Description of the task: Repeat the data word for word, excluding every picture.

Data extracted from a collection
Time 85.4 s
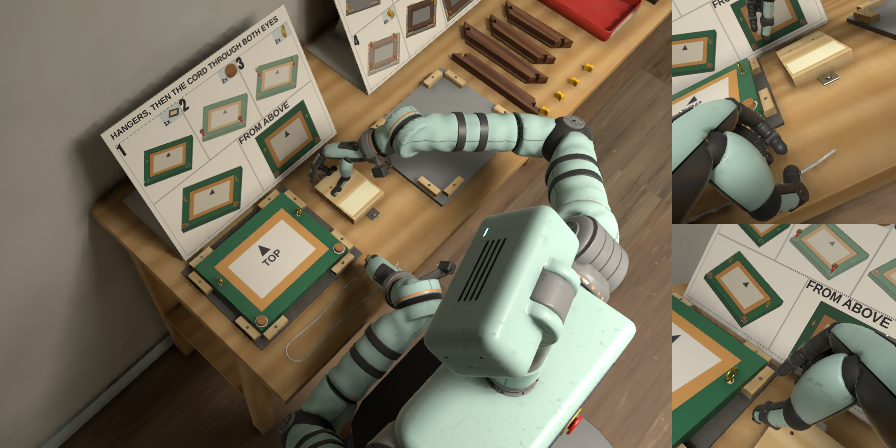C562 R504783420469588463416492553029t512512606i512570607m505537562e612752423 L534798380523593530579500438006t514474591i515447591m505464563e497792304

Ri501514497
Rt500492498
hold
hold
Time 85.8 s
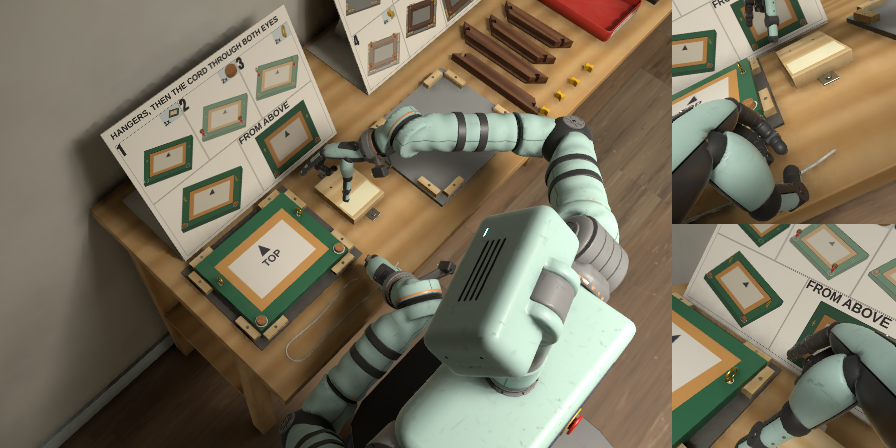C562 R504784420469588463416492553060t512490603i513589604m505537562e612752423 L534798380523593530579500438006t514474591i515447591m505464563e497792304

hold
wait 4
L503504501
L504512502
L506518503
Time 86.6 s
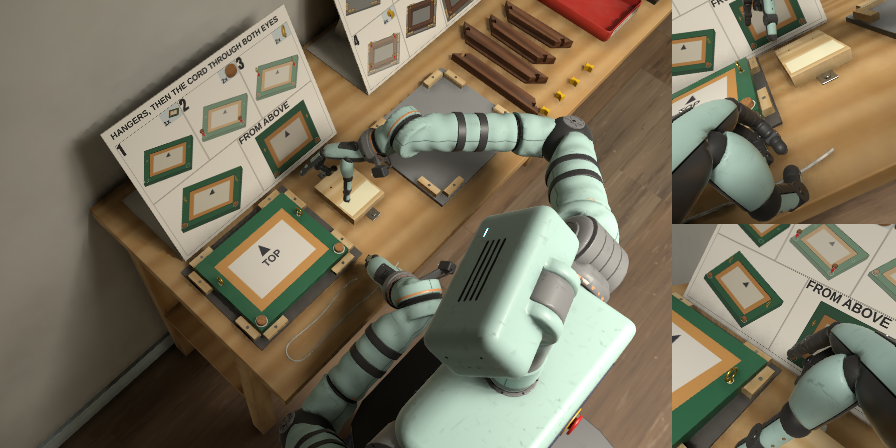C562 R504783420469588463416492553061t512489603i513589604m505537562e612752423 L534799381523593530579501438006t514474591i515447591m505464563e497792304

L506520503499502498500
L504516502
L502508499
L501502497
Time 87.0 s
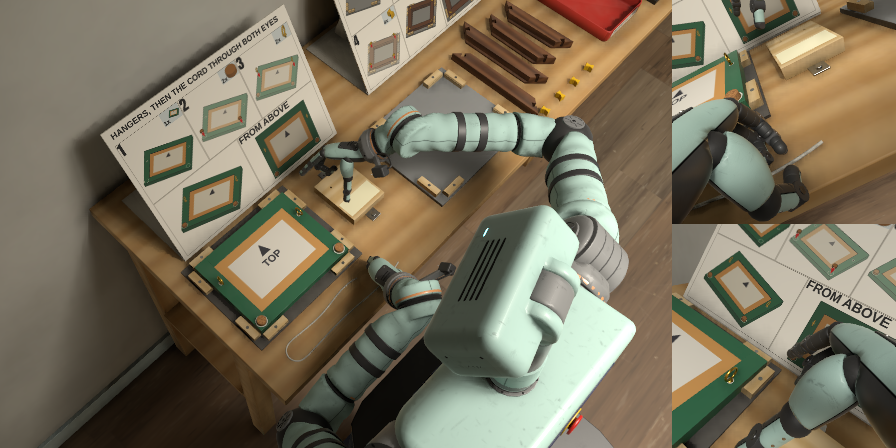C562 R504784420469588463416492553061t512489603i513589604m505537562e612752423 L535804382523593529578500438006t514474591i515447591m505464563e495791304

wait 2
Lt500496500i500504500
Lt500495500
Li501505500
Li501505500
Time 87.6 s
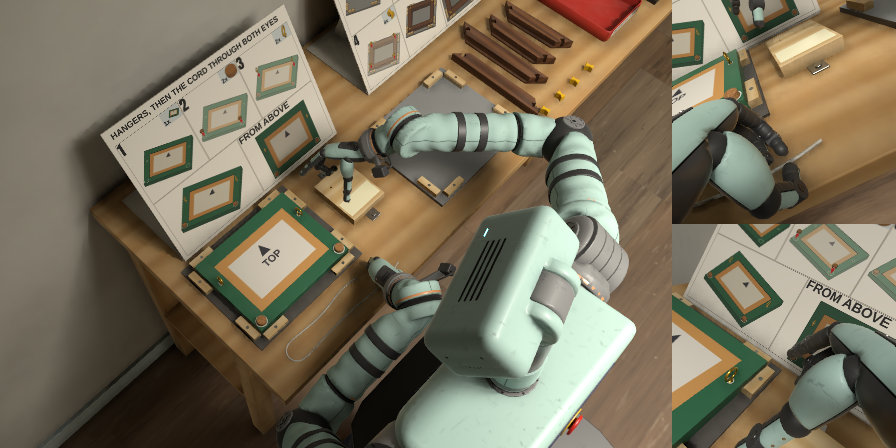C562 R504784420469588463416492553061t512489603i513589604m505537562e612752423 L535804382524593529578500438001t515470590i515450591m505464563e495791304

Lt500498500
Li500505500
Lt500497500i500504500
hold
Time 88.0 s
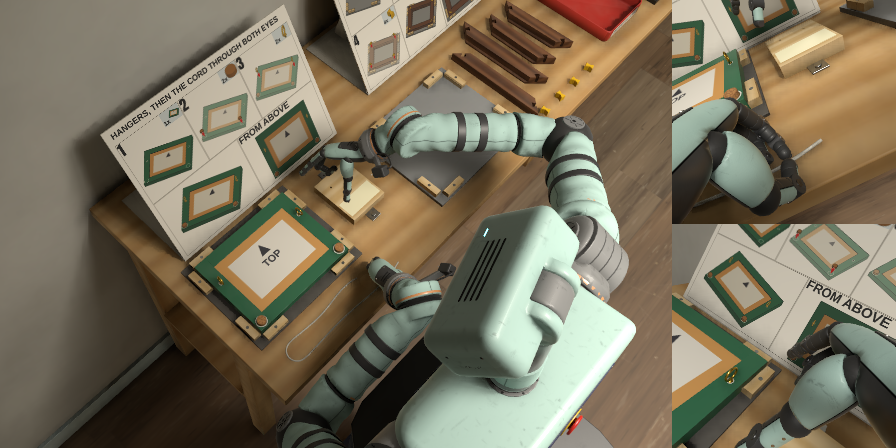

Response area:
Time 85.4 s
C562 R504783420469588463416492553029t512512606i512570607m505537562e612752423 L534798380523593530579500438006t514474591i515447591m505464563e497792304

Ri501514497
Rt500492498
hold
hold
Time 85.8 s
C562 R504784420469588463416492553060t512490603i513589604m505537562e612752423 L534798380523593530579500438006t514474591i515447591m505464563e497792304

hold
wait 4
L503504501
L504512502
L506518503
Time 86.6 s
C562 R504783420469588463416492553061t512489603i513589604m505537562e612752423 L534799381523593530579501438006t514474591i515447591m505464563e497792304

L506520503499502498500
L504516502
L502508499
L501502497
Time 87.0 s
C562 R504784420469588463416492553061t512489603i513589604m505537562e612752423 L535804382523593529578500438006t514474591i515447591m505464563e495791304

wait 2
Lt500496500i500504500
Lt500495500
Li501505500
Li501505500
Time 87.6 s
C562 R504784420469588463416492553061t512489603i513589604m505537562e612752423 L535804382524593529578500438001t515470590i515450591m505464563e495791304

Lt500498500
Li500505500
Lt500497500i500504500
hold
Time 88.0 s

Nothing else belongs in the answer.